What are you doing with homebrew today?

Adding heat to a fermenter is tactically easier than removing heat.

Ask at that brewery, maybe they'll share some tips for a CDA? Likely have to go during the day to find the actual brewer.
I suppose I could put a heating blanket in the tub with the fermenters, though I’m not sure about temperature control since the blanket has auto shutoff.

As for the brewery that makes the delicious CDA, they’re a few hours drive northeast of us. I have looked at their website, which lists the malts and hops, though not in their respective proportions. There are guidelines to work with, so I’ll go the recipe builder route while trying to stay within those guidelines.

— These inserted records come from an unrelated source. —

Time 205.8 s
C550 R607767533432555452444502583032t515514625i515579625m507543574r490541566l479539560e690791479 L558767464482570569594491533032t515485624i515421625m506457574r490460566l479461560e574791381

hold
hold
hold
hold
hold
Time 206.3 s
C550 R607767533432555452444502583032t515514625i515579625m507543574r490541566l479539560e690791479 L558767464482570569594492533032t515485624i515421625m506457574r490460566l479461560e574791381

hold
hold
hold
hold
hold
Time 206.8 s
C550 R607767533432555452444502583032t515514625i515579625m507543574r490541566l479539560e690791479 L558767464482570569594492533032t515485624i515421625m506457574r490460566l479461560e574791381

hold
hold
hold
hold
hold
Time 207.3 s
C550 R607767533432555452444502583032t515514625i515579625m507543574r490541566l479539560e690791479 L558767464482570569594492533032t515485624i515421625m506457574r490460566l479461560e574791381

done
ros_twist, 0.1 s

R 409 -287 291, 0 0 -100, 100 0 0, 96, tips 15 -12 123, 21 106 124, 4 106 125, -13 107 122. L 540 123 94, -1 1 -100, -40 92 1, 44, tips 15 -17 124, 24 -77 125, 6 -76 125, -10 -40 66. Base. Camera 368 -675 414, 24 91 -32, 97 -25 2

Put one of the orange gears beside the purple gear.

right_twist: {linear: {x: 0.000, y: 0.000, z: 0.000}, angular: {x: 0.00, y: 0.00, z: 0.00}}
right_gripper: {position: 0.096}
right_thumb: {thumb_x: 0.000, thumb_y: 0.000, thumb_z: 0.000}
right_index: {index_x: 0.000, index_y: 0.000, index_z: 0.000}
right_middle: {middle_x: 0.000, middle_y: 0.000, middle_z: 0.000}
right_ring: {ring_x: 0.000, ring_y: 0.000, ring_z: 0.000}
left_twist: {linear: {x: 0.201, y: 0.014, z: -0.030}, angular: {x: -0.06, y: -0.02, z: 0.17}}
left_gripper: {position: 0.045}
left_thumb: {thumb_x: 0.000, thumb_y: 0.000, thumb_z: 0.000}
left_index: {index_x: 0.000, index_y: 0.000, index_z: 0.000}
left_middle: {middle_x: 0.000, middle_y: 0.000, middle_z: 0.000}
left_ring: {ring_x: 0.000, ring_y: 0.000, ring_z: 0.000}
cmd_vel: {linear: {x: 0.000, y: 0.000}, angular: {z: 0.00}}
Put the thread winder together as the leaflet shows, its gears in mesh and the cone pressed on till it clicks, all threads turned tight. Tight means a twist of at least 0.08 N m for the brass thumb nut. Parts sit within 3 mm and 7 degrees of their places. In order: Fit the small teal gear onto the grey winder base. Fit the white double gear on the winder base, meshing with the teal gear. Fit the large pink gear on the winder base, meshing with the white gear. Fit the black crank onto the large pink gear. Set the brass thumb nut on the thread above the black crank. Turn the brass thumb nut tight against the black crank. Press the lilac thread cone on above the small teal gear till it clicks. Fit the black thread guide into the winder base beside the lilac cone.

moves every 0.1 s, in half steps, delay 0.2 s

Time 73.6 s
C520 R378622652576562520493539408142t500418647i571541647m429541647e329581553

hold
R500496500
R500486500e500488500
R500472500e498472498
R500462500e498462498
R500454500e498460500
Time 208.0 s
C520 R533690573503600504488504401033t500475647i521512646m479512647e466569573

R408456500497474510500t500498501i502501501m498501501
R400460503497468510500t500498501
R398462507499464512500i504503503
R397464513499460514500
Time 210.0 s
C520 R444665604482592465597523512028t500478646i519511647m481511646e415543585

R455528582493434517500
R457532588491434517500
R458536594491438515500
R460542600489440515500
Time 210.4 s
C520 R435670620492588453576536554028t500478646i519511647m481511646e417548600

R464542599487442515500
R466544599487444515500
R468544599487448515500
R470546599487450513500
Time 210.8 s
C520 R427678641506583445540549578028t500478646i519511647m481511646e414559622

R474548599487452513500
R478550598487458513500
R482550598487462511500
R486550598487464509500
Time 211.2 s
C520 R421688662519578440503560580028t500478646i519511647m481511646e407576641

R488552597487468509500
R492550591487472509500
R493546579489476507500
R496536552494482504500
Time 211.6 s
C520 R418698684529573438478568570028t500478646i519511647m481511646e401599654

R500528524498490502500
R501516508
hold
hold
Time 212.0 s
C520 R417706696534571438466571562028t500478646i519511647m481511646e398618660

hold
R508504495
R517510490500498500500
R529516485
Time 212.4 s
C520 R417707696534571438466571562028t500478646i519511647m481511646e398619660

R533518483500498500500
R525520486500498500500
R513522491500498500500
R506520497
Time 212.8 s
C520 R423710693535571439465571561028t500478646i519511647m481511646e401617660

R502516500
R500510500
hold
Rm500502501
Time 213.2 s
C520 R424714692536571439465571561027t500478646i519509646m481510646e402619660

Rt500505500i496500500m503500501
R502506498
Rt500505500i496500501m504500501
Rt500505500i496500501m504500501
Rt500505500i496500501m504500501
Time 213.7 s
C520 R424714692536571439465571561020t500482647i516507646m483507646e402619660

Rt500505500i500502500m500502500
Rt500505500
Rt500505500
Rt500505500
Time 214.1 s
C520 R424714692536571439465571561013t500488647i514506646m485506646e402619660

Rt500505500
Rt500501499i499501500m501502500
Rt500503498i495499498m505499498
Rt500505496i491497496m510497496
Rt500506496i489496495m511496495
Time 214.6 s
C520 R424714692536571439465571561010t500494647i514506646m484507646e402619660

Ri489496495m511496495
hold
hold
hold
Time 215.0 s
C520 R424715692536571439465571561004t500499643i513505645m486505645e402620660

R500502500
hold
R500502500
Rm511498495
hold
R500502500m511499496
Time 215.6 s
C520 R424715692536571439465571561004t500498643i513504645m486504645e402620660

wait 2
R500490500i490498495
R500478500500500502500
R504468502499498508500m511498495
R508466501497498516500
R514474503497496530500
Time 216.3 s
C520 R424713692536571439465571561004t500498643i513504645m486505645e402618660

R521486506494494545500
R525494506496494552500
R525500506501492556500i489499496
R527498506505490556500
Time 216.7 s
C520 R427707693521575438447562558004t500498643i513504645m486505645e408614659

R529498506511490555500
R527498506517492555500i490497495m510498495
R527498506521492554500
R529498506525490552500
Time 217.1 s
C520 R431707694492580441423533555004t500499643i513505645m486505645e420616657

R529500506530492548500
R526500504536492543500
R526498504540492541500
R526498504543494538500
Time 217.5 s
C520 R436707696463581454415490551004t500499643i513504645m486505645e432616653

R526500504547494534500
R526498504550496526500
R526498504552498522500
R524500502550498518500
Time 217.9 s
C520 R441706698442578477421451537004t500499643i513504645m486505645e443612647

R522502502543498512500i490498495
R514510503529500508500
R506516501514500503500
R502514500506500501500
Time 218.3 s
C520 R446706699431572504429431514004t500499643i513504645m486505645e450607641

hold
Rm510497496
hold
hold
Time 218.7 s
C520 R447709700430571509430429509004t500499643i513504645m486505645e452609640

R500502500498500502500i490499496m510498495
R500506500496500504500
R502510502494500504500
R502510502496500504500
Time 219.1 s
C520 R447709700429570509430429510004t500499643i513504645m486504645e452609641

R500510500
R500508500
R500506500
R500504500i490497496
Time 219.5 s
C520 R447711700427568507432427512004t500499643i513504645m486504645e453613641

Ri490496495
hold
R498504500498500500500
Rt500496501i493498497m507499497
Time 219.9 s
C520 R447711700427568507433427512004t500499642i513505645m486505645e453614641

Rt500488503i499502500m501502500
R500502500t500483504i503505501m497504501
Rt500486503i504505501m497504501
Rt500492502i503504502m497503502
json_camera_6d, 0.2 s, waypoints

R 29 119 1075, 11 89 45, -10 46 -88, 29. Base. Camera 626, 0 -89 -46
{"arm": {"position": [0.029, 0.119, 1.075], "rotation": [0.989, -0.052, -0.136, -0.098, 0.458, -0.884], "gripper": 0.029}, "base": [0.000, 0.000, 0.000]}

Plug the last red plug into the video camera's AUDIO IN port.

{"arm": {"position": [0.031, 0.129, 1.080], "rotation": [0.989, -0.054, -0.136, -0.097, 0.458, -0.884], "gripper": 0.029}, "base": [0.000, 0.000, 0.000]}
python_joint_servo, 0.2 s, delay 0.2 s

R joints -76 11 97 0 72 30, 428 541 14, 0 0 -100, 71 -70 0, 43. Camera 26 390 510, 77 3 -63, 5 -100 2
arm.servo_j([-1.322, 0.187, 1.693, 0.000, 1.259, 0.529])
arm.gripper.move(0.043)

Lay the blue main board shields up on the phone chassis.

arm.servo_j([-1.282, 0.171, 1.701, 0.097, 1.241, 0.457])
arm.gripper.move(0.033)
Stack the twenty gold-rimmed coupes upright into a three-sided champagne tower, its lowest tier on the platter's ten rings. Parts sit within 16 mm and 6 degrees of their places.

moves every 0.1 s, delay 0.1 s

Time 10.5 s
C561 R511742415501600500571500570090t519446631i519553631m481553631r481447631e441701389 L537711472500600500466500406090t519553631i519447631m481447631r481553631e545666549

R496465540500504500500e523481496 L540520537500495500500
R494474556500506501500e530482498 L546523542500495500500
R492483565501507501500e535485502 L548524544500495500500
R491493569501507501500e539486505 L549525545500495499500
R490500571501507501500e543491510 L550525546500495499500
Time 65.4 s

We are lucky to have The Bier Stein, a tap house and bottle shop that has an ever changing list of local and international beers on tap. Funny thing is I was hoping they would have a CDA on tap - I was in luck.
 
I agree with the lager. The timing and my refrigerator being in the garage got me thinking about a lager in January too. It can freeze in January once in a while, and it would be nice not to need a hairdryer in the garage for fermenting beer. If I didn't have my heart set on a Pre Pro, I might look at a Schwarzbier.
I walked outside to a chilly 62 this morning LOL.
Wow, sounds like shorts and sandals weather!
 
Instead of a CDA you should try a Baltic Porter! It's a big, boozy, dark lager. The yeast would love your 56F closet
More food for thought. I have barely started enjoying stouts, now I need to try porters, too.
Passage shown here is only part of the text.